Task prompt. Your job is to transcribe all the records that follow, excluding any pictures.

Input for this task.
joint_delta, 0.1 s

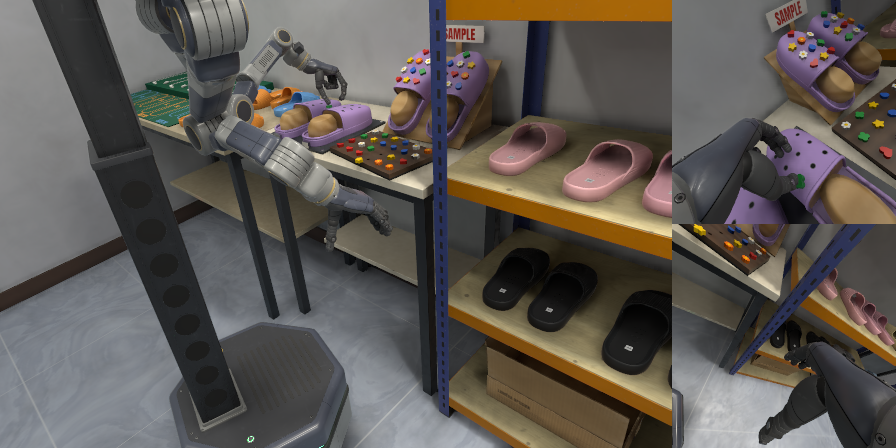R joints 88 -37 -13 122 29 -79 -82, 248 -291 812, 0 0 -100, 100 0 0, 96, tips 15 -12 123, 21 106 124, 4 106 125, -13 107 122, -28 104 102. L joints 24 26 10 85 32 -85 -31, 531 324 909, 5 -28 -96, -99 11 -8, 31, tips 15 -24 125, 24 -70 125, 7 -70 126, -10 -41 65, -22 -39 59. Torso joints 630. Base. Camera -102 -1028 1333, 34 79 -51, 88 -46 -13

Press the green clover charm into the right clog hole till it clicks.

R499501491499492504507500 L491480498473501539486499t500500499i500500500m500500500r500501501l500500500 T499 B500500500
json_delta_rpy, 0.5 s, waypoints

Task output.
joint_delta, 0.1 s

R joints 88 -37 -13 122 29 -79 -82, 248 -291 812, 0 0 -100, 100 0 0, 96, tips 15 -12 123, 21 106 124, 4 106 125, -13 107 122, -28 104 102. L joints 24 26 10 85 32 -85 -31, 531 324 909, 5 -28 -96, -99 11 -8, 31, tips 15 -24 125, 24 -70 125, 7 -70 126, -10 -41 65, -22 -39 59. Torso joints 630. Base. Camera -102 -1028 1333, 34 79 -51, 88 -46 -13

Press the green clover charm into the right clog hole till it clicks.

R499501491499492504507500 L491480498473501539486499t500500499i500500500m500500500r500501501l500500500 T499 B500500500
json_delta_rpy, 0.5 s, waypoints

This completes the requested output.